In a move that is widely seen as good news for employers, the U.S. Department of Labor (DOL) announced June 27 that it would reinstate its practice of issuing Wage and Hour Division (WHD) opinion letters, a practice that was ended by the Obama Administration after 70 years in existence.
An opinion letter is an official, written opinion by the WHD explaining how a particular law applies in specific circumstances presented by the requester (usually an employer or employer representative, but employees or other entities can also request opinion letters). The WHD enforces and administers several laws, including the Fair Labor Standards Act (FLSA) and the Family and Medical Leave Act (FMLA). By far, most opinion letters throughout the years have concerned the FLSA.

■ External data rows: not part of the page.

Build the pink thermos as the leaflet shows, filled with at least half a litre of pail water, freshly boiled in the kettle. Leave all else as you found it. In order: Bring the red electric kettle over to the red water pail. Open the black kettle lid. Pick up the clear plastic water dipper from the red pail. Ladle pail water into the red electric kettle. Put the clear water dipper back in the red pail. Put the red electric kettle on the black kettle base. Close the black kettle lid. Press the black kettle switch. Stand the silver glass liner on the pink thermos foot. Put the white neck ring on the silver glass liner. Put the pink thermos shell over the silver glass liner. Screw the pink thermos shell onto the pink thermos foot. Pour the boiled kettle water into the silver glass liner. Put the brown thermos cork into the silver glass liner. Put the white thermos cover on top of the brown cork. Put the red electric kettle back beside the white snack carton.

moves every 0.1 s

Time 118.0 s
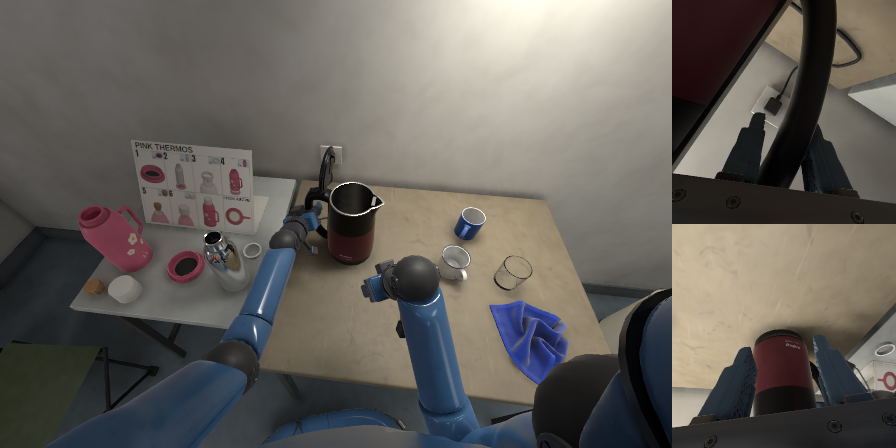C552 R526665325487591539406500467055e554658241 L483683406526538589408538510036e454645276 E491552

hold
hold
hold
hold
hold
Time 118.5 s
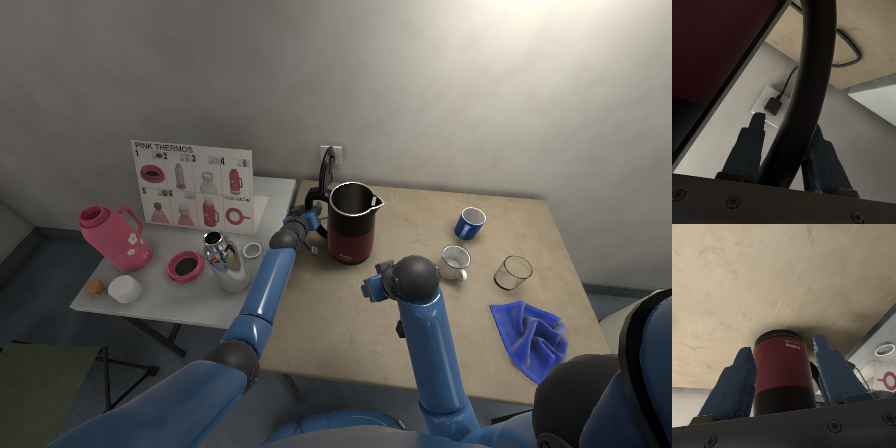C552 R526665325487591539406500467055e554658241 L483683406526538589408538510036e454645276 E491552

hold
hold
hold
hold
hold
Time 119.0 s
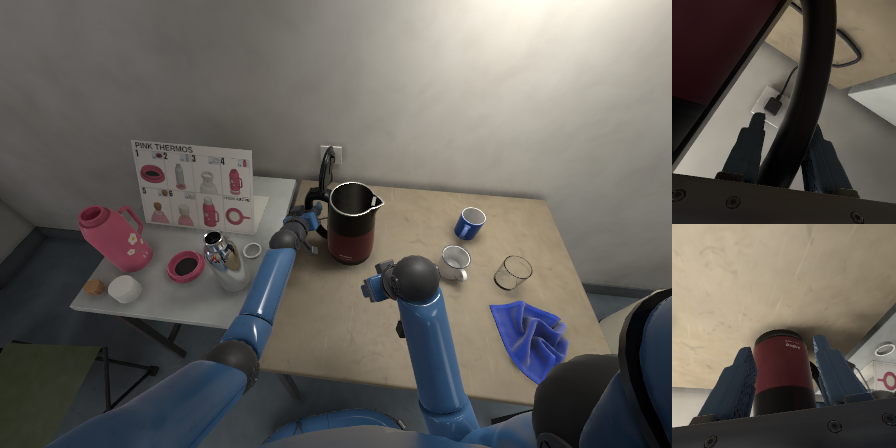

In 2010, the Obama Administration suddenly announced it would no longer issue opinion letters, but rather, would issue “Administrator Interpretations,” which are much more general in their guidance, and therefore seen by most employers and employer advocates as minimally helpful at best. Moreover, since the 2010 announcement, the WHD issued only seven FLSA- and two FMLA-related Administrator Interpretations. By way of comparison, in 2009 (the last year the WHD issued opinion letters), the WHD issued 36 FLSA- and one FMLA-related opinion letters.
Opinion letters are helpful to employers in two main ways. First, an employer who relies on an opinion letter that is based on similar facts to the employer’s own situation (which can include not only the employer who requested the opinion letter but any other employer) can assert a “good faith reliance” defense to FLSA claims, which can limit or even eliminate liability in some situations. (Unfortunately, no such defense exists under the FMLA or the other laws enforced by the WHD.) Second, since opinion letters are published, all employers can benefit from their guidance as they make decisions with FLSA (and other laws) implications.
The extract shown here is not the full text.